One approach is to have an interface def language for R scripts that basically
provides a formal documentation of the R script inputs, outputs, and function.
This could be very similar in nature to what Chad and I did in Monarch
previously. Basically a 'WSDL' for R. The interface would list each of the
inputs that the script expects, its formal type, and how it expects to access it
(e.g., from a particular file, or through a particular stream). It would do the
same for the outputs, listing each output with its type and how delivered (e.g.,
file with name '/tmp/graph1.jpg' as output). The 'R actor' would then parse
this information and expose a dynamic set of prots with appropriate types, just
as the WSDL actor does. A user could then use an R script just by having the R
actor read this interface description. The interface description could even
contain the R script itself, which would make it a self-contained unit that
could be transported as an actor (only needing the 'R' actor to interpret and
run it). This is basically the framework we had in Monarch.

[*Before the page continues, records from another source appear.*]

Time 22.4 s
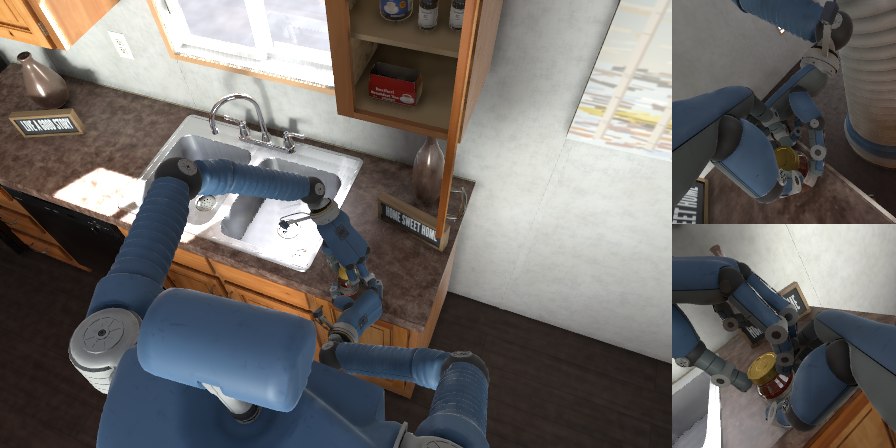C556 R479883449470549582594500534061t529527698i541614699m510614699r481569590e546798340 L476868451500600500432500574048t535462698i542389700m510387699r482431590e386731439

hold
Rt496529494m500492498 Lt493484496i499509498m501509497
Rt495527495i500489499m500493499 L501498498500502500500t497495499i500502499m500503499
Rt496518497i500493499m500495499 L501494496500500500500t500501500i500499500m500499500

This system also would enable us to have an 'R import dialog' in which someone
can list the inputs and outputs of an R script, associate them with files or
streams, and paste in the R script, which would then generate an R interface def
and allow it to be stored in the library tree as a specialized R actor. This
interface already partly exists in the 'New actor' functionality that chad
developed for Kepler, in that it allows the i/o signature of an actor to be
stubbed out.
In this scenario, the R actor would get re-written to only contain one
parameter, which is a pointer to the R-script interface file. From that file it
can get everything it needs to ingest the inputs, run the script (through
commandline or otherwise), and expose the outputs on the output ports with the
proper types. This is exactly analogous to how the EML actor works and the WSDL
actor works, so we have existing code that shows how this can be done.
Updated by Dan Higgins over 19 years ago
In his recent comments added to the R-bug in kepler/Bugzilla (#1342), Matt
suggests that we need to create some sort of interface definition language for R
scripts (a sort of WSDL for R). His suggestions triggered some additional
thought(s) about this subject which I will attempt to document here.

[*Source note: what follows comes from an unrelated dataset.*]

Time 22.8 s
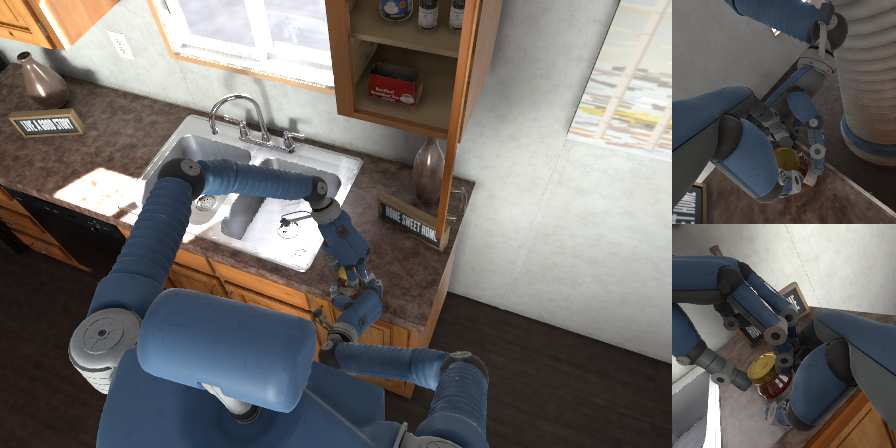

Consider first R and just what data types it uses. In general, R is a
functional language that operates on named data structures. Probably the most
common data structure is the R vector which is a sequence of numbers, booleans,
or strings. R is not strongly typed, meaning that content type of vectors need
not be specified prior to use; types are determined by the values. All sorts of
functions can be applied to these vectors and the ability to apply mathematical
operations to a vector eliminates the need for many explicit looping operations
required in lower level languages (C, Java, etc.). Of course, R also has other
data types like the data frame, which is basically a collection of vectors
(think of columns in a table). Often, analyses are started by importing a table
from a file into a dataframe and individual columns are pulled from the
dataframe as vectors and operated on with R functions. (Incidently, the R
Reference Manual Base Package is a 700 page book just documenting functions in
the R base package; R has a 'lot' of functions!) .
A common R input is a vector (or table) which is assigned a name when
imported and the name is later manipulated by various functions. The actual
import is typically a string entered from the keyboard or a datafile (table)
read from the file system.
R output is usually text displayed on the screen or a plot created by R in a
graphics device. Functions often display some summary results; plots are the
results of specific functions and appear on 'graphic devices'. To export to
other systems, the plots generally need to be written to graphic files.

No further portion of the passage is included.